1. Financial Results and Cash Runway
The company reported cash, cash equivalents and short-term investments of $490.5 million at year-end, a balance strengthened by a follow-on common stock offering that is expected to fund operations into the second half of 2029.
2. Robust Phase 2a Focal Onset Seizure Data
In a 30-patient Phase 2a trial of RAP-219 in drug-resistant focal onset seizures, patients achieved a median 77.8% reduction in clinical seizure frequency (p=0.01), with 72% attaining ≥50% reduction and 24% achieving seizure freedom over eight weeks, demonstrating early onset and sustained benefit across baseline severities.

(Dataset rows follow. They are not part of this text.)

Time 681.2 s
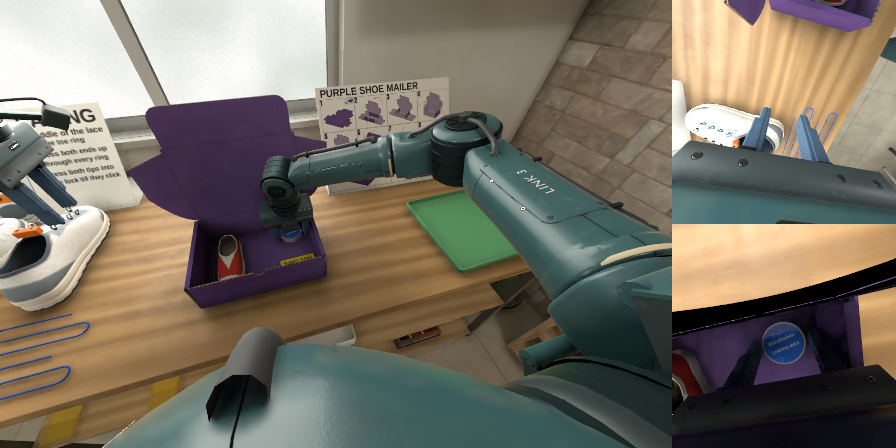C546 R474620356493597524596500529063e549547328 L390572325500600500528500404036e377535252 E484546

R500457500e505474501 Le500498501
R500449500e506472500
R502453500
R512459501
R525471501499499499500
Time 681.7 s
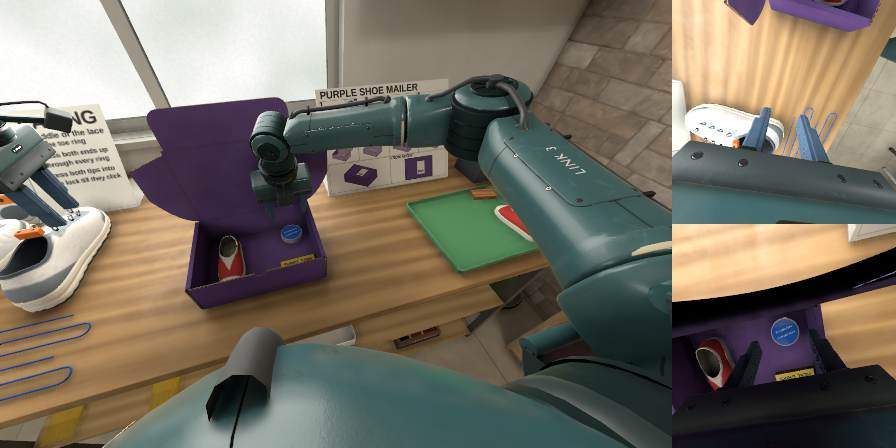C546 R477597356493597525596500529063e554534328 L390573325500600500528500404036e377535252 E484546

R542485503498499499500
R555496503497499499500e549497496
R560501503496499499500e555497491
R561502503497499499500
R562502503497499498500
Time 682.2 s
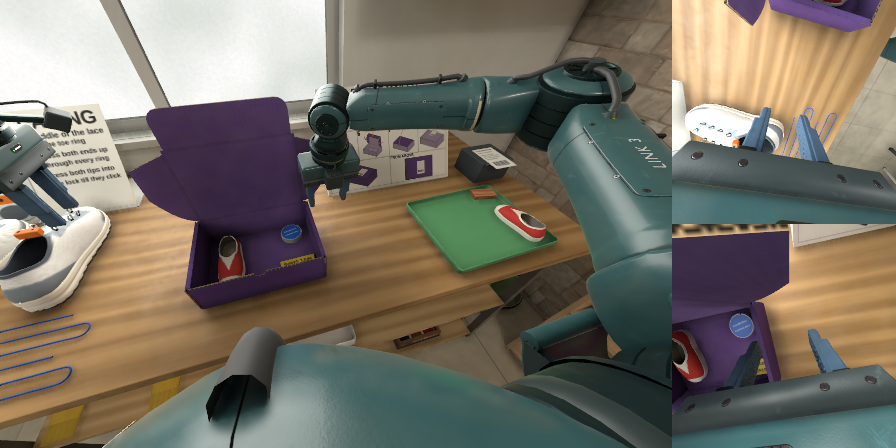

3. Accelerated Phase 3 and Pipeline Expansion
Following an end-of-Phase 2 FDA meeting, the company moved up the start of its pivotal Phase 3 FOS program to Q2 2026, initiated enrollment in an open-label long-term safety trial, and plans to launch a Phase 3 program in primary generalized tonic-clonic seizures in H1 2027. Development of a long-acting injectable formulation and a Phase 2 bipolar mania trial remain on track with key data expected in 2027.
4. Strategic Collaboration in Greater China
Rapport entered a strategic collaboration and license agreement with Tenacia Biotechnology to develop and commercialize RAP-219 in Greater China across indications including focal onset seizures and bipolar mania, expanding its global development footprint.